In this tutorial, you will see:

- An overview of the `Join`_ context manager.
- An example of how to use the context manager with ``DistributedDataParallel``.
- An example of how to use the context manager with both
  ``DistributedDataParallel`` and ``ZeroRedundancyOptimizer``.
- An example of passing in keyword arguments to the context manager.
- A dive into how the `Join`_ context manager works.
- An example showing how to make a toy class compatible with the context
  manager.

Requirements
------------

- PyTorch 1.10+
- `Getting Started with Distributed Data Parallel`_
- `Shard Optimizer States with ZeroRedundancyOptimizer`_

What is ``Join``?
-----------------
In `Getting Started with Distributed Data Parallel - Basic Use Case`_, you saw
the general skeleton for using `DistributedDataParallel`_ to perform data
parallel training. This implicitly schedules all-reduces in each backward pass
to synchronize gradients across ranks. Such `collective communications
<https://pytorch.org/docs/stable/distributed.html>`__ require participation
from all ranks in the process group, so if a rank has fewer inputs, then the
other ranks will hang or error (depending on the backend). More generally, this
problem persists for any class that performs per-iteration synchronous
collective communications.

``Join`` is a context manager to be used around your per-rank training loop to
facilitate training with uneven inputs. The context manager allows the ranks
that exhaust their inputs early (i.e. *join* early) to shadow the collective
communications performed by those that have not yet joined. The ways in which
the communications are shadowed are specified by hooks.

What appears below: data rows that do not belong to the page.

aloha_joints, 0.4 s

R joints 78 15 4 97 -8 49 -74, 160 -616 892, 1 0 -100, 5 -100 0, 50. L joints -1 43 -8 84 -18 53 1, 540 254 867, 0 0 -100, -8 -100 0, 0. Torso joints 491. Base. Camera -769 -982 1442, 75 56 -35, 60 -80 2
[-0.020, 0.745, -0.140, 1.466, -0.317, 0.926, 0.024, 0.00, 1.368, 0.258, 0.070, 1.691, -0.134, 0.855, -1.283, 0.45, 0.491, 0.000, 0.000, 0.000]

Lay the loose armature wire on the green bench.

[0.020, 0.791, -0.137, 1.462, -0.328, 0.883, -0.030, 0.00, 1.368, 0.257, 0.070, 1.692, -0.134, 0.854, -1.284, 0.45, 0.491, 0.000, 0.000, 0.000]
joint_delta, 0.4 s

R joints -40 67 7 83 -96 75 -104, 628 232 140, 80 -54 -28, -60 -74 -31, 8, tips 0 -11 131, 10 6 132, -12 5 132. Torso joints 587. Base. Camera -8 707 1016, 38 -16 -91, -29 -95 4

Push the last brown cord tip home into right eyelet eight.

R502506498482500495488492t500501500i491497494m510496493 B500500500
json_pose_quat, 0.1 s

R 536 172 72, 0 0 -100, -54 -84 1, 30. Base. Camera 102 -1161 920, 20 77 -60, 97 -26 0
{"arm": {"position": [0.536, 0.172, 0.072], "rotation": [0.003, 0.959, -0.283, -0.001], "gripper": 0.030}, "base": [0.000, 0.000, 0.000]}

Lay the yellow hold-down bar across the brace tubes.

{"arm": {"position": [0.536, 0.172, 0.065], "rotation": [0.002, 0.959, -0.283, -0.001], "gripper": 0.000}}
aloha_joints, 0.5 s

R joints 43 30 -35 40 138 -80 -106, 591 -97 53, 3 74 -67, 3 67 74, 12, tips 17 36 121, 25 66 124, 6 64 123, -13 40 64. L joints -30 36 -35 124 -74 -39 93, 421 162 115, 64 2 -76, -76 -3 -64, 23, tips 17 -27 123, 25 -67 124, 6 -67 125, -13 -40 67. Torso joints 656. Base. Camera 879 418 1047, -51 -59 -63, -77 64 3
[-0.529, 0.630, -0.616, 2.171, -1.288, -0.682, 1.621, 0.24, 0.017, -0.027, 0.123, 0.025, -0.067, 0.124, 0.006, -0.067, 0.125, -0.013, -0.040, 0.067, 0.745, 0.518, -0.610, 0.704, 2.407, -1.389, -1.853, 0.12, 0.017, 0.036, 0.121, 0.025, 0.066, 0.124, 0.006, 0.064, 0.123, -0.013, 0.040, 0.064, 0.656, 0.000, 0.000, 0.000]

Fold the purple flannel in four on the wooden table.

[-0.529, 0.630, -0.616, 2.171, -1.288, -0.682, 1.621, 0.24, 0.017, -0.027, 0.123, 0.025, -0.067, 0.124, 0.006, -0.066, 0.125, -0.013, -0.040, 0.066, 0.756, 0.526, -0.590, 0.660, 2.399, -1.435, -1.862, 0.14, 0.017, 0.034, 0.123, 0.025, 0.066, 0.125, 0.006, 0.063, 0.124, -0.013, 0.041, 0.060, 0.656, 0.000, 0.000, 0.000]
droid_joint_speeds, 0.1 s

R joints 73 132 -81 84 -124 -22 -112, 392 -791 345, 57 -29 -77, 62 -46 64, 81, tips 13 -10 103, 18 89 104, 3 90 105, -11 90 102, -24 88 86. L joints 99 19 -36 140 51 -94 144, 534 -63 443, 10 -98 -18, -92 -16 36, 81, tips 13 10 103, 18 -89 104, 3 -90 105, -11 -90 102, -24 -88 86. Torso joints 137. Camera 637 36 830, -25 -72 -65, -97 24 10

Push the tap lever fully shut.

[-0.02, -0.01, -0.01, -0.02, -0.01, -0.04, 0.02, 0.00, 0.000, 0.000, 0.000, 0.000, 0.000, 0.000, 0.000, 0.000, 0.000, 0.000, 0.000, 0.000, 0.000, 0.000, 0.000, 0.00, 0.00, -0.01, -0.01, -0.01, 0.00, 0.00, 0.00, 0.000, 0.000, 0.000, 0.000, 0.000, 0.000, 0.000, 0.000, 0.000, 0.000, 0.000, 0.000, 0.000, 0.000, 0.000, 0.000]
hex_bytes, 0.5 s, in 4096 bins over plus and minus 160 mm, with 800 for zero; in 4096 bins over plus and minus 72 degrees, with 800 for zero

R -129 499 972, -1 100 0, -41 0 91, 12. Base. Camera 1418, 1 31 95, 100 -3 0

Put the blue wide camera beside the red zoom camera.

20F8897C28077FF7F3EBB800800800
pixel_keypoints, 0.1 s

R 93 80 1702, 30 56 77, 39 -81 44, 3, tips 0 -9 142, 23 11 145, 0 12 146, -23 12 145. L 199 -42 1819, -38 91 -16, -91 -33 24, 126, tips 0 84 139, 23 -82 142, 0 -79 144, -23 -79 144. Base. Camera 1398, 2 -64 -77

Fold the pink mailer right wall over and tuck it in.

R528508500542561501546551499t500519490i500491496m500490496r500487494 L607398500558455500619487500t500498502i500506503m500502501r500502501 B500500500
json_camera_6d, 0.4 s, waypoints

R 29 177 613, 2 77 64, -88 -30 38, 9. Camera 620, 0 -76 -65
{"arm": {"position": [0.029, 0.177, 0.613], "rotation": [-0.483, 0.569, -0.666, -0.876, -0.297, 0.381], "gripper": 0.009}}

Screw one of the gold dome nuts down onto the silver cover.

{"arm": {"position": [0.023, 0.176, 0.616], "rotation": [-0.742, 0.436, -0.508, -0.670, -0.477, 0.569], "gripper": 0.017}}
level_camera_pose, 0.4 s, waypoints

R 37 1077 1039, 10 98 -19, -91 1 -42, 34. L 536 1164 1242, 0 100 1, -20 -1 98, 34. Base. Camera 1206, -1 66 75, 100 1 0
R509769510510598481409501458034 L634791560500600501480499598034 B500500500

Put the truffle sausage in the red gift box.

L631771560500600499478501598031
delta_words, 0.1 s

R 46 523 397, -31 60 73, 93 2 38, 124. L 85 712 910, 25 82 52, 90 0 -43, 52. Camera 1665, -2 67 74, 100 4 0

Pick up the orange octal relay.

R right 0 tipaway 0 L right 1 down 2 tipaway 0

Using ``Join`` with ``DistributedDataParallel``
-----------------------------------------------
PyTorch's `DistributedDataParallel`_ works out-of-the-box with the ``Join``
context manager. Here is an example usage:

::

    import os
    import torch
    import torch.distributed as dist
    import torch.multiprocessing as mp
    from torch.distributed.algorithms.join import Join
    from torch.nn.parallel import DistributedDataParallel as DDP

    BACKEND = "nccl"
    WORLD_SIZE = 2
    NUM_INPUTS = 5

    def worker(rank):
        os.environ['MASTER_ADDR'] = 'localhost'
        os.environ['MASTER_PORT'] = '29500'
        dist.init_process_group(BACKEND, rank=rank, world_size=WORLD_SIZE)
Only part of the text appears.